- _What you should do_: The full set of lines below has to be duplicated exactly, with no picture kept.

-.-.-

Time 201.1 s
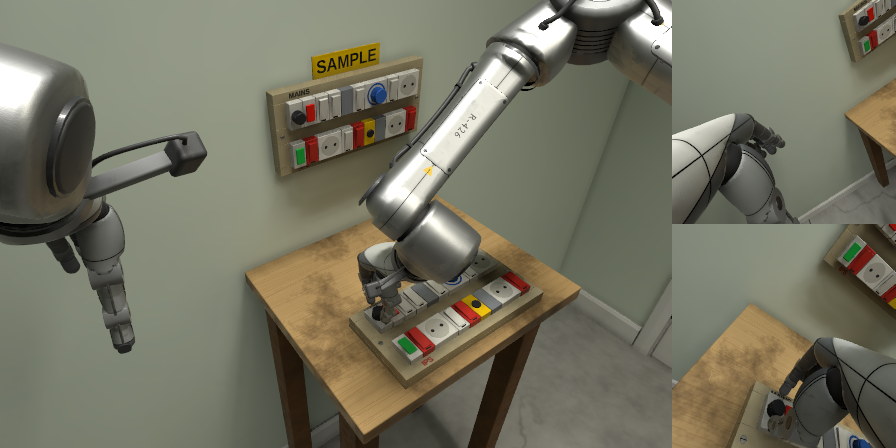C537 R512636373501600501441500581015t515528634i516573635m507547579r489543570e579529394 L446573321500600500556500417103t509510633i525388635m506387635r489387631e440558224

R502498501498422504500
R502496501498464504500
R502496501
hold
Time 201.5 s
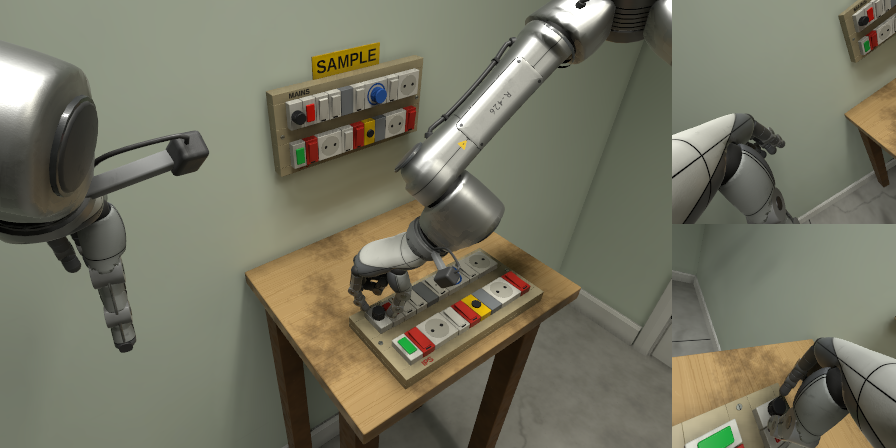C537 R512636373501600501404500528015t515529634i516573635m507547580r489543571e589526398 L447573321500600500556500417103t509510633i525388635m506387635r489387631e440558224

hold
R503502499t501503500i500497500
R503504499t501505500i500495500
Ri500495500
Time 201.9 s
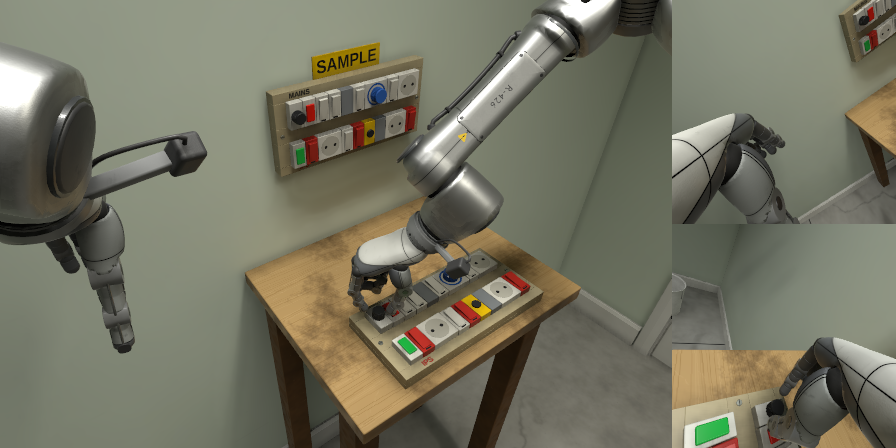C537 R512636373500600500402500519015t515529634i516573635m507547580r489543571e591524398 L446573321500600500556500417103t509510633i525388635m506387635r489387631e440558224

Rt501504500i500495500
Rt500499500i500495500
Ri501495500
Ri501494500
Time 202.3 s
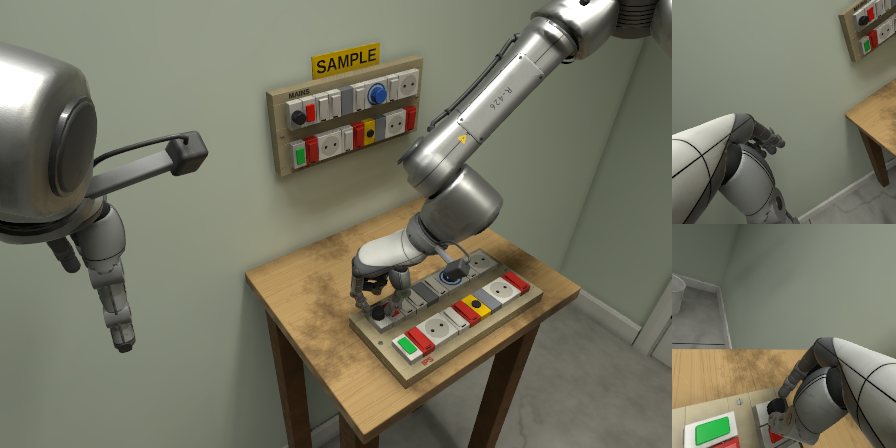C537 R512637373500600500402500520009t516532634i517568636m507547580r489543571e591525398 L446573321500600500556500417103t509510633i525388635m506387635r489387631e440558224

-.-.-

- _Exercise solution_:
Time 201.1 s
C537 R512636373501600501441500581015t515528634i516573635m507547579r489543570e579529394 L446573321500600500556500417103t509510633i525388635m506387635r489387631e440558224

R502498501498422504500
R502496501498464504500
R502496501
hold
Time 201.5 s
C537 R512636373501600501404500528015t515529634i516573635m507547580r489543571e589526398 L447573321500600500556500417103t509510633i525388635m506387635r489387631e440558224

hold
R503502499t501503500i500497500
R503504499t501505500i500495500
Ri500495500
Time 201.9 s
C537 R512636373500600500402500519015t515529634i516573635m507547580r489543571e591524398 L446573321500600500556500417103t509510633i525388635m506387635r489387631e440558224

Rt501504500i500495500
Rt500499500i500495500
Ri501495500
Ri501494500
Time 202.3 s
C537 R512637373500600500402500520009t516532634i517568636m507547580r489543571e591525398 L446573321500600500556500417103t509510633i525388635m506387635r489387631e440558224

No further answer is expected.